A membrane antibody receptor for noninvasive imaging of gene expression

Monitoring gene expression is important to optimize gene therapy protocols and ensure that the proper tissue distribution is achieved in clinical practice. We developed a noninvasive imaging system based on the expression of artificial antibody receptors to trap hapten-labeled imaging probes. Functional membrane-bound anti-dansyl antibodies (DNS receptor) were stably expressed on melanoma cells in vitro and in vivo.
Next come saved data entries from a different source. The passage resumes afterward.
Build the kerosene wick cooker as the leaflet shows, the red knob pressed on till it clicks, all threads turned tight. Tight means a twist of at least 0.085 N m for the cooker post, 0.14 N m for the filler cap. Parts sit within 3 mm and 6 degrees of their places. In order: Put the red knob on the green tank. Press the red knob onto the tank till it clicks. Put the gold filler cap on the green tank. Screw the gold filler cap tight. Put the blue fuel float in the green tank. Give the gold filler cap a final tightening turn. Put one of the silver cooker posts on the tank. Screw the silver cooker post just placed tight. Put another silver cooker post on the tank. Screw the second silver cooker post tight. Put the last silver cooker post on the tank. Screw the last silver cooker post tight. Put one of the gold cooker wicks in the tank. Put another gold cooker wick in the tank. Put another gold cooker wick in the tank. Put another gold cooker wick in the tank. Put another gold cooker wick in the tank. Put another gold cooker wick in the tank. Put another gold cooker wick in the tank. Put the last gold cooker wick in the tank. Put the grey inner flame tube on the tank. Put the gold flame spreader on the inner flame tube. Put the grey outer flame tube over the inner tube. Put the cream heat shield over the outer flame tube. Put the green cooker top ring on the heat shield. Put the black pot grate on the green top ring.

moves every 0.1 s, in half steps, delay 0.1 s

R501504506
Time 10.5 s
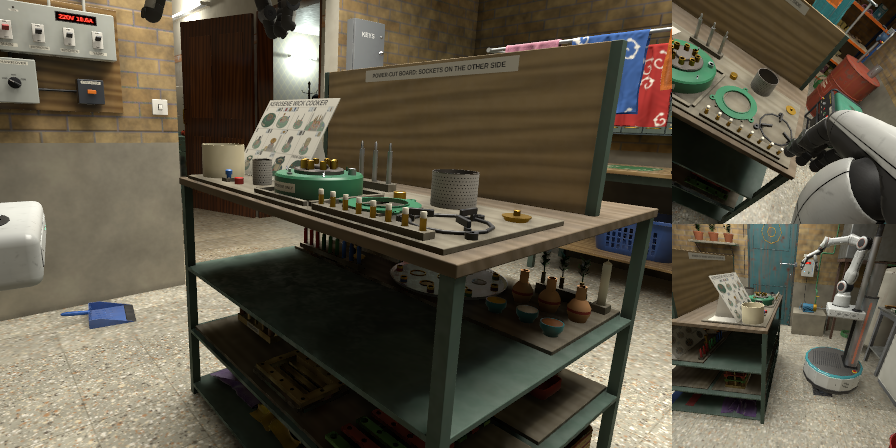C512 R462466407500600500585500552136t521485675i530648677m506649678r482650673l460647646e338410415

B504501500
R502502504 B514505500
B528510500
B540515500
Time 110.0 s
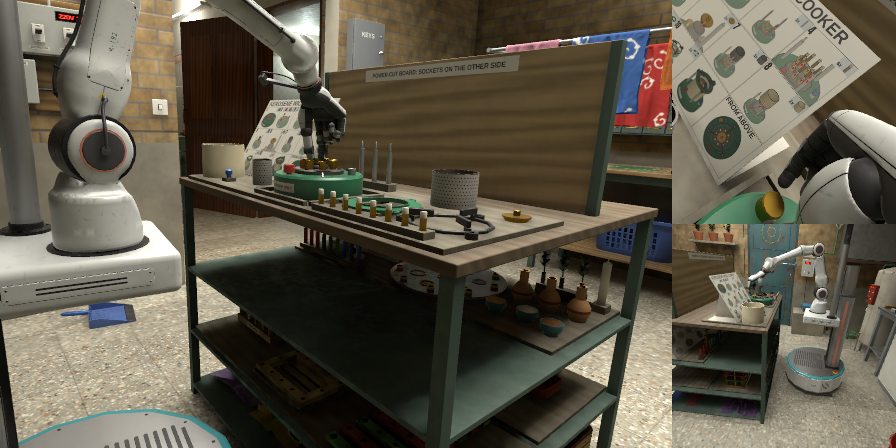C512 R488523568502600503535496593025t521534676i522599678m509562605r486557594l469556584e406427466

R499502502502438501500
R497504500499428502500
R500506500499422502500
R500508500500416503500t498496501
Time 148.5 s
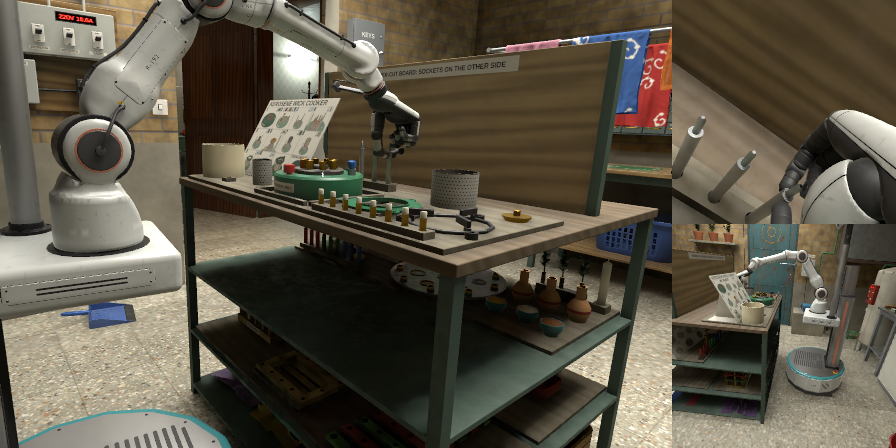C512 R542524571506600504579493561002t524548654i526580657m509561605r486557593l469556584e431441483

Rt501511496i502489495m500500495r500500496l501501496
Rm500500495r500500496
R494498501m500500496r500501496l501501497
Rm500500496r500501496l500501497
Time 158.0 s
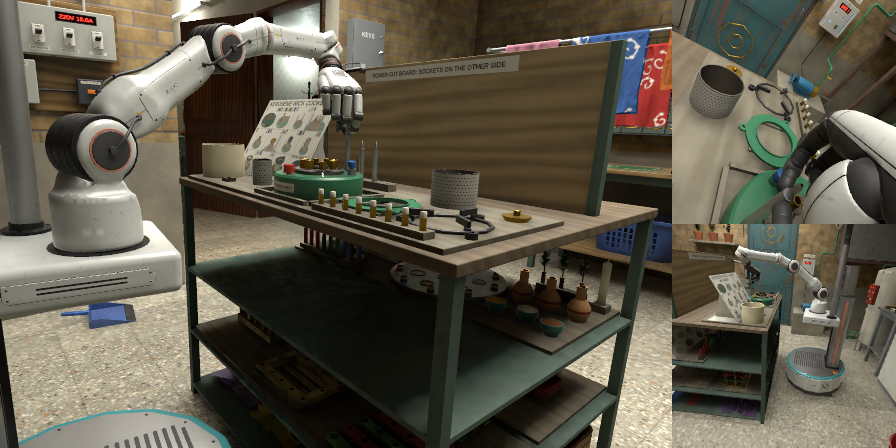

A bivalent (DNS)2-diethylenetriaminepentaacetic 111Indium probe specifically bound to cells that expressed DNS receptors but not control scFv receptors. Importantly, the 111In probe preferentially localized to DNS receptors but not control receptors on tumors in mice as assessed by gamma camera imaging. By 48 h after intravenous injection, the uptake of the probe in tumors expressing DNS receptors was 72 times greater than the amount of probe in the blood. This targeting strategy may allow noninvasive assessment of the location, extent and persistence of gene expression in living animals and in the clinic.

Hapten-directed targeting to single-chain antibody receptors.

Artificial recombinant receptors may be useful for selectively targeting imaging and therapeutic agents to sites of gene expression. To evaluate this approach, we developed transgenes to express highly on cells a single-chain antibody (scFv) against the hapten 4-ethoxymethylene-2-phenyl-2-oxazoline-5-one (phOx). A phOx enzyme conjugate was created by covalently attaching phOx molecules to polyethylene glycol (PEG)-modified β-glucuronidase. Cells expressing phOx scFv but not control scFv receptors were selectively killed after exposure to ß-glucuronidase derivatized with phOx and PEG (phOx-βG-PEG) and a glucuronide prodrug (p-hydroxy aniline mustard β-D-glucuronide, HAMG) of p-hydroxyaniline mustard. Targeted activation of HAMG produced bystander killing of receptor-negative cells in mixed populations containing as few as 10% phOx-receptor-positive cells. Functional phOx scFv receptors were stably expressed on B16-F1 melanoma tumors in vivo. Treatment of mice bearing established phOx-receptor-positive tumors with phOx-βG-PEG and HAMG significantly (P⩽.0005) suppressed tumor growth as compared with treatment with βG-PEG and HAMG or prodrug alone. phOx was unstable in the serum, suggesting alternative haptens may be more suitable for in vivo applications. Our results show that therapeutic agents can be targeted to artificial hapten receptors in vitro and in vivo. The expression of artificial receptors on target cells may allow preferential delivery of therapeutic or imaging molecules to sites of transgene expression.